GPT-4
Multimodal AI

Listen to Article
Audio narration available
OpenAI released GPT-4, a multimodal model that can understand both text and images with human-level performance on many benchmarks.
Introduction
GPT-4 is a large multimodal model developed by OpenAI, released on March 14, 2023. It represents a significant advancement over GPT-3.5, with the ability to accept both image and text inputs and produce text outputs. GPT-4 exhibits human-level performance on various professional and academic benchmarks, including passing a simulated bar exam with a score in the top 10% of test takers.
Historical Context
GPT-4's release marked another leap forward in large language model capabilities. The model was developed over a two-year period with extensive work on alignment and safety. OpenAI collaborated with over 50 experts in domains like AI safety and security to gather feedback and improve the model's behavior. The release was more controlled than previous models, with initial access limited to ChatGPT Plus subscribers and API waitlist members.
Technical Details
GPT-4 is a Transformer-based model pre-trained to predict the next token in a document, using both publicly available data and data licensed from third-party providers. The model was then fine-tuned using Reinforcement Learning from Human Feedback (RLHF). Key capabilities include multimodal inputs (accepts both images and text), increased context window (8,192 tokens standard, 32,768 tokens extended), improved reasoning and problem-solving, better performance on standardized tests, and enhanced safety and alignment. The exact model size has not been disclosed, though it's rumored to be significantly larger than GPT-3's 175 billion parameters. OpenAI noted that GPT-4 is 82% less likely to respond to requests for disallowed content and 40% more likely to produce factual responses than GPT-3.5.
Notable Quotes
"GPT-4 is more reliable, creative, and able to handle much more nuanced instructions than GPT-3.5."
Cultural Impact
GPT-4's performance on professional benchmarks demonstrated AI's potential to match or exceed human expertise in many domains. Benchmark results included Uniform Bar Exam (90th percentile), SAT Math (89th percentile), SAT Evidence-Based Reading & Writing (93rd percentile), GRE Quantitative (80th percentile), and GRE Verbal (99th percentile). The model's capabilities raised important questions about the future of professional work and education, sparking debates about AI's role in fields from law to medicine to software development.
Contemporary Reactions
The AI research community was impressed by GPT-4's multimodal capabilities and improved performance across benchmarks. However, the release also intensified concerns about AI safety, with some researchers calling for a pause in training systems more powerful than GPT-4. The model's capabilities in understanding images opened new possibilities for accessibility tools and visual AI applications, but also raised concerns about potential misuse.
Timeline of Events
Legacy
GPT-4 represents a significant step toward more capable and general-purpose AI systems. Its multimodal capabilities and improved performance across diverse tasks demonstrate continued progress in AI development. The model has been integrated into numerous products and services, including Microsoft's Bing Chat (now Copilot), GitHub Copilot, and various enterprise applications. GPT-4 has also been used for research in AI safety and alignment, with organizations studying its capabilities and limitations to inform the development of even more advanced systems.
Impact on AI
Advanced toward artificial general intelligence (AGI) with multimodal reasoning and superior performance.
Fun Facts
Scored in top 10% on the bar exam
Can process images and text together
Rumored to have 1+ trillion parameters
Frequently Asked Questions
What is GPT-4?
GPT-4 is a large multimodal AI model developed by OpenAI, released in March 2023. It can accept both text and images as input and produce text outputs. GPT-4 exhibits human-level performance on many professional and academic benchmarks.

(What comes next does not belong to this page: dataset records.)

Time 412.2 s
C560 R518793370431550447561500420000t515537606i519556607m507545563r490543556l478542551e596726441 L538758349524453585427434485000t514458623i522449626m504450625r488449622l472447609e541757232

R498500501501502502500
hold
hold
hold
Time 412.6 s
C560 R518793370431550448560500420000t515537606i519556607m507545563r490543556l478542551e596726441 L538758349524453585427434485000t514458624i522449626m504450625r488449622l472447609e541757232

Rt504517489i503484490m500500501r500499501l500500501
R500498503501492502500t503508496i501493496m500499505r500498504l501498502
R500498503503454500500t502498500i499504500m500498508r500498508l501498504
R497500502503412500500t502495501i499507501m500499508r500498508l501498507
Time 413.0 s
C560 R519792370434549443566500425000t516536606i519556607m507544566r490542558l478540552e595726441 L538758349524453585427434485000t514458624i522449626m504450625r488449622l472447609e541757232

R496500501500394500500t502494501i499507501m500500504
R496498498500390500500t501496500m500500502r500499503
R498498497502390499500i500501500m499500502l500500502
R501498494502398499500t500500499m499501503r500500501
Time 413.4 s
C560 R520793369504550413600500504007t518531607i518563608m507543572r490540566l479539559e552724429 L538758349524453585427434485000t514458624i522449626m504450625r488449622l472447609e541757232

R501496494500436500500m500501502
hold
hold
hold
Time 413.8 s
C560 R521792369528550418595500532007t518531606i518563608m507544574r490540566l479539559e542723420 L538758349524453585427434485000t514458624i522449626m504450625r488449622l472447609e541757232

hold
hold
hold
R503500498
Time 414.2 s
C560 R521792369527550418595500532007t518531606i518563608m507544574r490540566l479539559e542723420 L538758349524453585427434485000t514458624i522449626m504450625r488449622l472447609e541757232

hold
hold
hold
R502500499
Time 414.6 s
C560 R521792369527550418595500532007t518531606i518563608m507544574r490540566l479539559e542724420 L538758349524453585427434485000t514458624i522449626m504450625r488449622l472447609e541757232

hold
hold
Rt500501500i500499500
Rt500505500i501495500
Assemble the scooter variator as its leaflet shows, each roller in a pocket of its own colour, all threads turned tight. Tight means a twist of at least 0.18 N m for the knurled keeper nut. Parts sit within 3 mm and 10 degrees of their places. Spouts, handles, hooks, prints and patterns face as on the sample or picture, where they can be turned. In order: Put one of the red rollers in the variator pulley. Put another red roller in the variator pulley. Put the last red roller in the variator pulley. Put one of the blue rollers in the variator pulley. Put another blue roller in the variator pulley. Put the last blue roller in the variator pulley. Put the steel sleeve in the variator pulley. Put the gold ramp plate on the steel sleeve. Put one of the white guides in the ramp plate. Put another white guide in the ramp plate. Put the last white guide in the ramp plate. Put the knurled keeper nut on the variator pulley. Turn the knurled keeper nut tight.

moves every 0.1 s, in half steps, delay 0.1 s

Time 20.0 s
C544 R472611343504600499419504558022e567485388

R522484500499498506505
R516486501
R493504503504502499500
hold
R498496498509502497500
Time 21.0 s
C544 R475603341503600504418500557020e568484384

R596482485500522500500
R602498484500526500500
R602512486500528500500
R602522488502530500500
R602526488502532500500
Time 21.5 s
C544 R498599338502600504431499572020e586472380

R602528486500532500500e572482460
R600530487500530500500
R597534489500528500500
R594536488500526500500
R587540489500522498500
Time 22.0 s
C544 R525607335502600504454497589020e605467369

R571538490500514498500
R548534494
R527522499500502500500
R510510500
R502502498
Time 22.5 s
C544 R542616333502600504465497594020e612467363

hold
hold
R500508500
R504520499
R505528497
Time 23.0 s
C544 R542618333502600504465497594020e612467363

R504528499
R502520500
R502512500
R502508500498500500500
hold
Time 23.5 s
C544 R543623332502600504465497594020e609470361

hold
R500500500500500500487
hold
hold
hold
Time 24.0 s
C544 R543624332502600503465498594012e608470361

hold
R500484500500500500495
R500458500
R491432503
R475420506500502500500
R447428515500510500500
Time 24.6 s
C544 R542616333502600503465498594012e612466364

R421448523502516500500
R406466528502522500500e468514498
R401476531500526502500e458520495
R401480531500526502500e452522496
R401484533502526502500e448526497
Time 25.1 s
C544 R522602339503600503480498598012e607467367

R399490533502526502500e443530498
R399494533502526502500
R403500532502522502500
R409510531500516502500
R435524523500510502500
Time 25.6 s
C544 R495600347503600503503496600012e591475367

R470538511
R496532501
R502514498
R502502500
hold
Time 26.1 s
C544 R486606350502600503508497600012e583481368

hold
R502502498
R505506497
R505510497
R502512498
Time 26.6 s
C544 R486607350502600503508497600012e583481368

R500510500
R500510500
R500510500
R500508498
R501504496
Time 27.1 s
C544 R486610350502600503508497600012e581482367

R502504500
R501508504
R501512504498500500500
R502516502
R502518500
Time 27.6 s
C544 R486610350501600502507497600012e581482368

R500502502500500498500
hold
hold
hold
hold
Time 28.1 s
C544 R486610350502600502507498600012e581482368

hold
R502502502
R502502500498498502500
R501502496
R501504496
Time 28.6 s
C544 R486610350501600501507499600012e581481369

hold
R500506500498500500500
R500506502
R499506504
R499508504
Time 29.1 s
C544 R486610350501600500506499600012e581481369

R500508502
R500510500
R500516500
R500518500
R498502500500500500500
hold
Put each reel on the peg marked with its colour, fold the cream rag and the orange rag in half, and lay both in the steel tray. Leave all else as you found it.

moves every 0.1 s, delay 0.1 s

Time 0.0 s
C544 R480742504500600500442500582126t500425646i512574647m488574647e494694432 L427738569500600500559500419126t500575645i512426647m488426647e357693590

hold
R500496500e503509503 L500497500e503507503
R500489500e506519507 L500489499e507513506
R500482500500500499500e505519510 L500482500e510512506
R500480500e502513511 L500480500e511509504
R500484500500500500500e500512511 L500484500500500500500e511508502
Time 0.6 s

How is GPT-4 different from GPT-3.5?
GPT-4 is significantly more capable than GPT-3.5. It can understand images, has better reasoning abilities, scores in the 90th percentile on the bar exam (vs 10th percentile for GPT-3.5), and is 82% less likely to respond to disallowed content and 40% more likely to produce factual responses.
Can GPT-4 see images?
Yes, GPT-4 has multimodal capabilities and can analyze images, charts, diagrams, and screenshots. It can describe what's in images, answer questions about visual content, and even help with tasks like solving math problems shown in pictures.
How much does GPT-4 cost?
GPT-4 is available through ChatGPT Plus ($20/month subscription) or via OpenAI's API. API pricing is based on usage: approximately $0.03 per 1K prompt tokens and $0.06 per 1K completion tokens for the 8K context version.
Is GPT-4 better than ChatGPT?
GPT-4 is the model that powers the advanced version of ChatGPT (ChatGPT Plus). The free version of ChatGPT uses GPT-3.5. GPT-4 offers improved accuracy, better reasoning, multimodal capabilities, and enhanced performance across virtually all tasks.